Espiazione della pena, recupero del condannato, diritti umani: cosa dovrebbe prevalere nel caso Riina?
La sentenza della Cassazione che “apre” ad una possibile scarcerazione di Totò Riina per motivi umanitari fa nascere alcuni interrogativi.
Pensiamo sia ormai scontato che una pena detentiva, di qualsiasi tipo e durata, debba avere due scopi fondamentali: l’espiazione della colpa e il recupero sociale e morale del condannato. Tutto questo, ovviamente, senza dimenticare quelle esigenze di rispetto dei diritti dell’uomo e di pietà che sono (o dovrebbero essere) connaturate alla nostra civiltà occidentale.
Nel caso specifico è indubbio che l’espiazione della pena, e cioè la durata della carcerazione, sia commensurata ai delitti di cui è stato riconosciuto colpevole Totò Riina: un centinaio di omicidi. In altre parole, un centinaio di persone che, grazie a lui, hanno perso definitivamente la vita. Resta il problema del recupero sociale e del pentimento. Può essere ritenuto socialmente recuperato un condannato che dal carcere continua a minacciare di morte magistrati e avversari comportandosi ancora come un capo mafioso?

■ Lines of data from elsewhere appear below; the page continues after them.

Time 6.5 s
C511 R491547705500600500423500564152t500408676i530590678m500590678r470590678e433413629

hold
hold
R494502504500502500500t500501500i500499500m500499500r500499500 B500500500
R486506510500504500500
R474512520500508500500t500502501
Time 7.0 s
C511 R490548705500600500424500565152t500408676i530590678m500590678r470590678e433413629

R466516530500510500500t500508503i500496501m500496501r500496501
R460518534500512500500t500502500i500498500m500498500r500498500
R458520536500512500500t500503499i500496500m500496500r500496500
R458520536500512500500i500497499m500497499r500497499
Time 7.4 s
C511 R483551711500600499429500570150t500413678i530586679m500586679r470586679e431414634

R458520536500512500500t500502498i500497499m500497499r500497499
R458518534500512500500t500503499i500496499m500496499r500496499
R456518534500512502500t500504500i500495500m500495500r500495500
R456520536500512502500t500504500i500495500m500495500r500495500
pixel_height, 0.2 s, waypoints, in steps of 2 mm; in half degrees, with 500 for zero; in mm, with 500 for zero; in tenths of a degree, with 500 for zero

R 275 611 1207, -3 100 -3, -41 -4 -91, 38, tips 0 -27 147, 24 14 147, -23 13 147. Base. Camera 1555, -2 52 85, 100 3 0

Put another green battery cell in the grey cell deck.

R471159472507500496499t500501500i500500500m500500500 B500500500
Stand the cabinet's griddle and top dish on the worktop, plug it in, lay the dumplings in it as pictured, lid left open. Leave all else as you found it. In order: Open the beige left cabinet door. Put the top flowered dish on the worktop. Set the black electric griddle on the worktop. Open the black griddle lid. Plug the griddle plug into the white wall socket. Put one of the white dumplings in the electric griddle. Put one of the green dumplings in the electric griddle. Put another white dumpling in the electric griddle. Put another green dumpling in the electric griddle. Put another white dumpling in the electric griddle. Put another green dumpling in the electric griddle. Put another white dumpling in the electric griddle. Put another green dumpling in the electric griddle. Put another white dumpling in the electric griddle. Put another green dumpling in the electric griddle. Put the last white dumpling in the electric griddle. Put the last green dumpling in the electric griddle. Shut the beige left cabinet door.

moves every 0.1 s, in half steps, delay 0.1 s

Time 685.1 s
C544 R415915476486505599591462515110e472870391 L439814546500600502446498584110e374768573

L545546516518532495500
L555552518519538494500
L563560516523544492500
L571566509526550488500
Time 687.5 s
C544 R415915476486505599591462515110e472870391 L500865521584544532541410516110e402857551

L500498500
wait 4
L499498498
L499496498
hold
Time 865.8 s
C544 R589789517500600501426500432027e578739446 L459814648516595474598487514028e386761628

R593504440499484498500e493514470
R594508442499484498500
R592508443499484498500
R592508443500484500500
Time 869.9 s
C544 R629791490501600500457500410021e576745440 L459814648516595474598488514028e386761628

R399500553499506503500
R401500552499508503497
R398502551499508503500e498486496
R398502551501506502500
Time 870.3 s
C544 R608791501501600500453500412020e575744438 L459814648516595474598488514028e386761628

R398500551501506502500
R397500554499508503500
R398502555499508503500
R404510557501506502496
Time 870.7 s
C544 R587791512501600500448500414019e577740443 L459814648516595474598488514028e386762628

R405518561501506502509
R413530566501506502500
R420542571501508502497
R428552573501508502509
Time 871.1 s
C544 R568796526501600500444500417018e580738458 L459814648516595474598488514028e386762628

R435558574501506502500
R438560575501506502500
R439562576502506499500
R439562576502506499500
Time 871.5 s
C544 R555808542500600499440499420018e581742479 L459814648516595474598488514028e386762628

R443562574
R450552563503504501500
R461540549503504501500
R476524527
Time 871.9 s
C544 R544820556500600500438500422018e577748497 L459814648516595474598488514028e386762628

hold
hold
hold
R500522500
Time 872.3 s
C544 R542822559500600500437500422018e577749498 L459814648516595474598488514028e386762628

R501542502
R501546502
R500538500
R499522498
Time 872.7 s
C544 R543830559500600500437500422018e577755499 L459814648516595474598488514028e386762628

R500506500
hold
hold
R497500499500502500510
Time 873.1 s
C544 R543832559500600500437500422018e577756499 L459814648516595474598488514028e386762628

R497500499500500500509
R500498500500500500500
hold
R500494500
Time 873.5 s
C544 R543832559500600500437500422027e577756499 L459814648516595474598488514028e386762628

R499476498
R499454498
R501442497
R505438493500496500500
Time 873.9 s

Esistono poi le esigenze di rispetto dei diritti umani: ogni uomo ha diritto a essere curato al meglio, senza se e senza ma, sia esso detenuto o libero, ricco o povero.
Ricordiamo a questo proposito un piccolo episodio storico: quando Silvio Pellico si ammalò allo Spielberg, l’imperatore d’Austria mandò a curarlo il proprio medico personale; piccolo, grande esempio di civiltà.
Allora ci auguriamo che Totò Riina resti dov’è e che venga, questo sì, curato nel migliore dei modi. Questo per rispetto della certezza del diritto, di coloro che hanno perso la vita per causa sua, e di tutti quelli che restano in carcere in condizioni sovente precarie, malati e spesso ancora in attesa di giudizio, solo perché non hanno a disposizione avvocati e mezzi e non si chiamano Riina.
È un problema di civiltà, non di giustizia o di pietà.